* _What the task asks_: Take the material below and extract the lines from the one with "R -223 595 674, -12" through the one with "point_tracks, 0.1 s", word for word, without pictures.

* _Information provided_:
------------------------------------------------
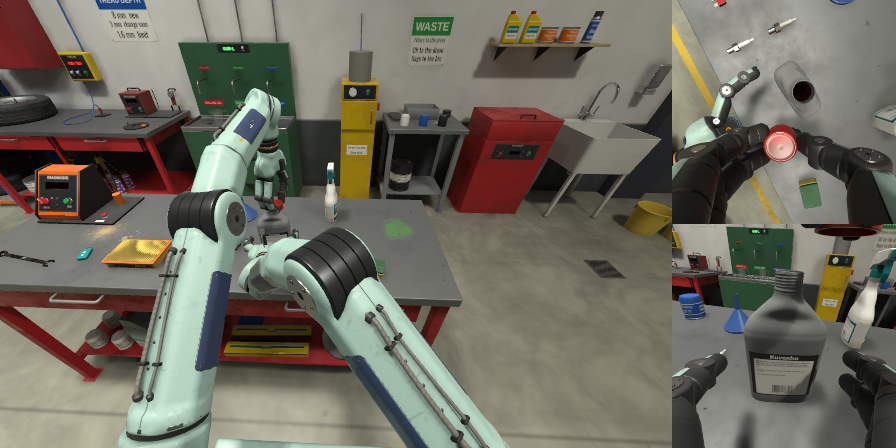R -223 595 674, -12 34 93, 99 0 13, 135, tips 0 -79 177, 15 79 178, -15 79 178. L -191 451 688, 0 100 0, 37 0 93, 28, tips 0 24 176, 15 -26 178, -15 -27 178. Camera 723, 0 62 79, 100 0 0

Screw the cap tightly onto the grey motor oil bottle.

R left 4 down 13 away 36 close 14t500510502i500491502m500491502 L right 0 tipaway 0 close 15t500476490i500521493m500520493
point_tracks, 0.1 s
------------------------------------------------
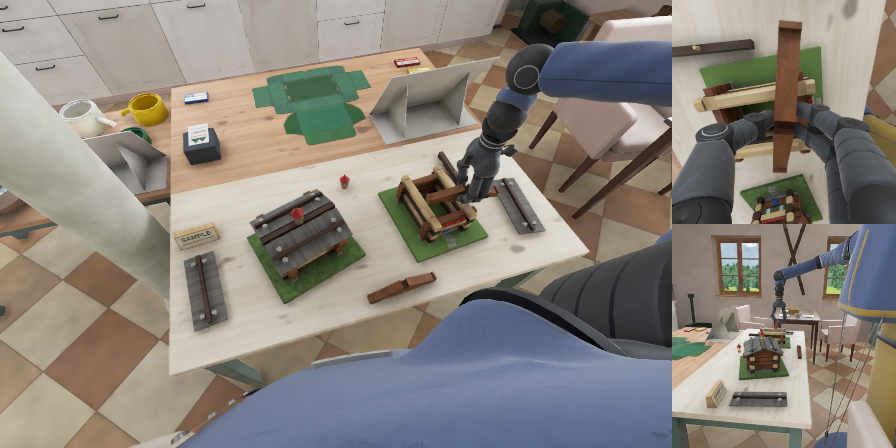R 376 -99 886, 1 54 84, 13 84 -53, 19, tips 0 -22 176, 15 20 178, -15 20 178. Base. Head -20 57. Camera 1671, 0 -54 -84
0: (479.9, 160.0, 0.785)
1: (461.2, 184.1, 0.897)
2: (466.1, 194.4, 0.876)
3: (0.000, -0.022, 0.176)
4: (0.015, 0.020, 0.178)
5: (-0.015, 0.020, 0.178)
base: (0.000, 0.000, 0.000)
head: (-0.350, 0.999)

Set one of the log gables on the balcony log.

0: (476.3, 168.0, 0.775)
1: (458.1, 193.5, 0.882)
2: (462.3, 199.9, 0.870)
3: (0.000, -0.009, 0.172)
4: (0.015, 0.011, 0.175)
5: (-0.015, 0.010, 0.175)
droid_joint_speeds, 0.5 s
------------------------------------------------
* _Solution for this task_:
R -223 595 674, -12 34 93, 99 0 13, 135, tips 0 -79 177, 15 79 178, -15 79 178. L -191 451 688, 0 100 0, 37 0 93, 28, tips 0 24 176, 15 -26 178, -15 -27 178. Camera 723, 0 62 79, 100 0 0

Screw the cap tightly onto the grey motor oil bottle.

R left 4 down 13 away 36 close 14t500510502i500491502m500491502 L right 0 tipaway 0 close 15t500476490i500521493m500520493
point_tracks, 0.1 s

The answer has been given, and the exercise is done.